Abstract
Building Blocks: State, Citizenship, and the Transformation of Child Health in the Late Ottoman and Early Republican Turkey
This paper examines the development of children’s healthcare in the late Ottoman and early Turkish Republican history (1850s through 1940s) at the intersection of citizenship and nation-building by paying particular attention to the increasing efforts to redefine relationships between children’s and women’s health and state by governing their bodies.
Based on archival documents, as well as medical treatises, and pamphlets from the period, this research underscores the role of the trans-imperial intermediaries in the medical knowledge creation and transfer. It sheds light on the late Ottoman and early Turkish Republican physicians’ efforts to eliminate inequalities in the healthcare system by expanding accessibility and specialization. The pioneering physicians such as Besim Ömer Pasha (known as Besim Ömer Akalın in the Republican period) underlined the need for the “democratization of medicine” and initiated the developments that led to specialization in children’s healthcare, which later evolved into modern pediatrics. Tracing the early phases of the development of comprehensive pediatric care, this paper focuses on various aspects of the modernization processes in medicine in the period between the 1850s to 1940s.
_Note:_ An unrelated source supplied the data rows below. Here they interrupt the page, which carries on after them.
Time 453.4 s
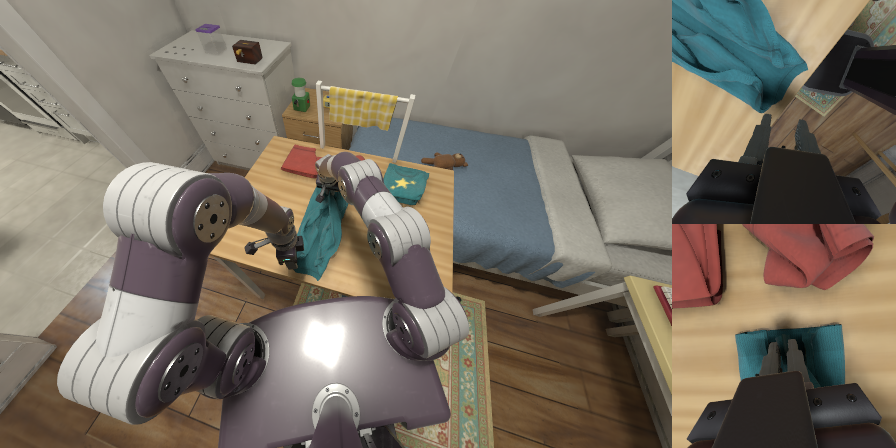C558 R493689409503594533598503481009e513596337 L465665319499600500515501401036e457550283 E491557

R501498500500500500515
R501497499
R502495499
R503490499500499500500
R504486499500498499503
It also addresses healthcare professionals’ entanglements with biopolitics via population control and designing desired citizens from infancy onward by way of engineering and/or correcting children’s behavior.
Many traditional medical practices that are related to childbirth, children’s health, and child behavior underwent substantial changes in this transitional period. This paper also contextualizes the genesis of Ottoman/Turkish pediatrics with an eye on the developments in European and American medical models during the same period.